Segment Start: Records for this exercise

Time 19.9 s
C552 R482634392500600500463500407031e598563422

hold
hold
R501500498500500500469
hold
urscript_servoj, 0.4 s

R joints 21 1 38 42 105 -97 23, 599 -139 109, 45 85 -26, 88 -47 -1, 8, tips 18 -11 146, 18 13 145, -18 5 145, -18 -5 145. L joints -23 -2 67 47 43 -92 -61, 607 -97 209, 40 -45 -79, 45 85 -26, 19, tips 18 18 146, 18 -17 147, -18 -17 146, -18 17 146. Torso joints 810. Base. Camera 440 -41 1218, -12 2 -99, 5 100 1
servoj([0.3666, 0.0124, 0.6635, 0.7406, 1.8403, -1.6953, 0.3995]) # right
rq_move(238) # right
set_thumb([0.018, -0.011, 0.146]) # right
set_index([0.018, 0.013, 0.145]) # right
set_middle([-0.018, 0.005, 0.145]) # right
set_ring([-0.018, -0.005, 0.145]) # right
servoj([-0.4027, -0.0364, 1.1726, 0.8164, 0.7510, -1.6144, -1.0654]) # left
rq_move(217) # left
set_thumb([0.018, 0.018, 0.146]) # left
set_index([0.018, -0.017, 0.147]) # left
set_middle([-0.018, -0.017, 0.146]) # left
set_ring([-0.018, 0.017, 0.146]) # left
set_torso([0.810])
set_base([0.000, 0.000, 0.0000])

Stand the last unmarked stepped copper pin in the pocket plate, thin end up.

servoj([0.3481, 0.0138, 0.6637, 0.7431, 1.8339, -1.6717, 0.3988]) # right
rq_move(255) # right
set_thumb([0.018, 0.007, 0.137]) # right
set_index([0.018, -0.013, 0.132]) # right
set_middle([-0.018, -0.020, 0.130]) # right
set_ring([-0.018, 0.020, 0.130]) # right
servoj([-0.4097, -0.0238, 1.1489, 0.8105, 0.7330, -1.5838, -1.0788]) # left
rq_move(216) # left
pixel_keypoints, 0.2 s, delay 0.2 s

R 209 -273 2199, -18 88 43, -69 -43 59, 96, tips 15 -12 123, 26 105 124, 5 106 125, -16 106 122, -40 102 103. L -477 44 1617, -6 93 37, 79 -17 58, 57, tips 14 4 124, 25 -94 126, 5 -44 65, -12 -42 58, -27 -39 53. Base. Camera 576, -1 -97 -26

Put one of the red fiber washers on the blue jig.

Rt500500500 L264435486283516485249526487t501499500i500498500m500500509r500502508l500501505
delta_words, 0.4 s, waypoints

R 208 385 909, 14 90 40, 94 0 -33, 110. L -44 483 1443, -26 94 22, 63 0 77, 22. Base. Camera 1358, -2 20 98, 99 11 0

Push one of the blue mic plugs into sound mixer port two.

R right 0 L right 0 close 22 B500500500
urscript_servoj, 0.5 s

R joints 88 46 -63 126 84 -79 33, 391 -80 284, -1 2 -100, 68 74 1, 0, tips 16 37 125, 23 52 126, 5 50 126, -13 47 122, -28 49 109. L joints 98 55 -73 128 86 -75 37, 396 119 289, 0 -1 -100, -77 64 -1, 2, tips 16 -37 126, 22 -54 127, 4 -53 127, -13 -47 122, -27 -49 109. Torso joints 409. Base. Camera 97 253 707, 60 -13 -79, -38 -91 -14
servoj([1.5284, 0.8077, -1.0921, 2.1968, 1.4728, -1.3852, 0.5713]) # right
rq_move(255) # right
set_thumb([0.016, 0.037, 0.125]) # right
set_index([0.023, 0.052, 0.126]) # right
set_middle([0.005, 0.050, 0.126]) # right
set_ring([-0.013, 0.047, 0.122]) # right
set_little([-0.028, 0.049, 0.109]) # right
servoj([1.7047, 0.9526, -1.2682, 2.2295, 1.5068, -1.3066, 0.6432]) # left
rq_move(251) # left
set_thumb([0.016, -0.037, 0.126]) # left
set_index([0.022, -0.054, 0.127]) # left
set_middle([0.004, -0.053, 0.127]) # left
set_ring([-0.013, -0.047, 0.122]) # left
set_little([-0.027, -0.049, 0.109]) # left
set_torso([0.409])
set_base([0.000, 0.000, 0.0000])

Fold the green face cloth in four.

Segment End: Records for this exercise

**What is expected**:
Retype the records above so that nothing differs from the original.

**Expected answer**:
Time 19.9 s
C552 R482634392500600500463500407031e598563422

hold
hold
R501500498500500500469
hold
urscript_servoj, 0.4 s

R joints 21 1 38 42 105 -97 23, 599 -139 109, 45 85 -26, 88 -47 -1, 8, tips 18 -11 146, 18 13 145, -18 5 145, -18 -5 145. L joints -23 -2 67 47 43 -92 -61, 607 -97 209, 40 -45 -79, 45 85 -26, 19, tips 18 18 146, 18 -17 147, -18 -17 146, -18 17 146. Torso joints 810. Base. Camera 440 -41 1218, -12 2 -99, 5 100 1
servoj([0.3666, 0.0124, 0.6635, 0.7406, 1.8403, -1.6953, 0.3995]) # right
rq_move(238) # right
set_thumb([0.018, -0.011, 0.146]) # right
set_index([0.018, 0.013, 0.145]) # right
set_middle([-0.018, 0.005, 0.145]) # right
set_ring([-0.018, -0.005, 0.145]) # right
servoj([-0.4027, -0.0364, 1.1726, 0.8164, 0.7510, -1.6144, -1.0654]) # left
rq_move(217) # left
set_thumb([0.018, 0.018, 0.146]) # left
set_index([0.018, -0.017, 0.147]) # left
set_middle([-0.018, -0.017, 0.146]) # left
set_ring([-0.018, 0.017, 0.146]) # left
set_torso([0.810])
set_base([0.000, 0.000, 0.0000])

Stand the last unmarked stepped copper pin in the pocket plate, thin end up.

servoj([0.3481, 0.0138, 0.6637, 0.7431, 1.8339, -1.6717, 0.3988]) # right
rq_move(255) # right
set_thumb([0.018, 0.007, 0.137]) # right
set_index([0.018, -0.013, 0.132]) # right
set_middle([-0.018, -0.020, 0.130]) # right
set_ring([-0.018, 0.020, 0.130]) # right
servoj([-0.4097, -0.0238, 1.1489, 0.8105, 0.7330, -1.5838, -1.0788]) # left
rq_move(216) # left
pixel_keypoints, 0.2 s, delay 0.2 s

R 209 -273 2199, -18 88 43, -69 -43 59, 96, tips 15 -12 123, 26 105 124, 5 106 125, -16 106 122, -40 102 103. L -477 44 1617, -6 93 37, 79 -17 58, 57, tips 14 4 124, 25 -94 126, 5 -44 65, -12 -42 58, -27 -39 53. Base. Camera 576, -1 -97 -26

Put one of the red fiber washers on the blue jig.

Rt500500500 L264435486283516485249526487t501499500i500498500m500500509r500502508l500501505
delta_words, 0.4 s, waypoints

R 208 385 909, 14 90 40, 94 0 -33, 110. L -44 483 1443, -26 94 22, 63 0 77, 22. Base. Camera 1358, -2 20 98, 99 11 0

Push one of the blue mic plugs into sound mixer port two.

R right 0 L right 0 close 22 B500500500
urscript_servoj, 0.5 s

R joints 88 46 -63 126 84 -79 33, 391 -80 284, -1 2 -100, 68 74 1, 0, tips 16 37 125, 23 52 126, 5 50 126, -13 47 122, -28 49 109. L joints 98 55 -73 128 86 -75 37, 396 119 289, 0 -1 -100, -77 64 -1, 2, tips 16 -37 126, 22 -54 127, 4 -53 127, -13 -47 122, -27 -49 109. Torso joints 409. Base. Camera 97 253 707, 60 -13 -79, -38 -91 -14
servoj([1.5284, 0.8077, -1.0921, 2.1968, 1.4728, -1.3852, 0.5713]) # right
rq_move(255) # right
set_thumb([0.016, 0.037, 0.125]) # right
set_index([0.023, 0.052, 0.126]) # right
set_middle([0.005, 0.050, 0.126]) # right
set_ring([-0.013, 0.047, 0.122]) # right
set_little([-0.028, 0.049, 0.109]) # right
servoj([1.7047, 0.9526, -1.2682, 2.2295, 1.5068, -1.3066, 0.6432]) # left
rq_move(251) # left
set_thumb([0.016, -0.037, 0.126]) # left
set_index([0.022, -0.054, 0.127]) # left
set_middle([0.004, -0.053, 0.127]) # left
set_ring([-0.013, -0.047, 0.122]) # left
set_little([-0.027, -0.049, 0.109]) # left
set_torso([0.409])
set_base([0.000, 0.000, 0.0000])

Fold the green face cloth in four.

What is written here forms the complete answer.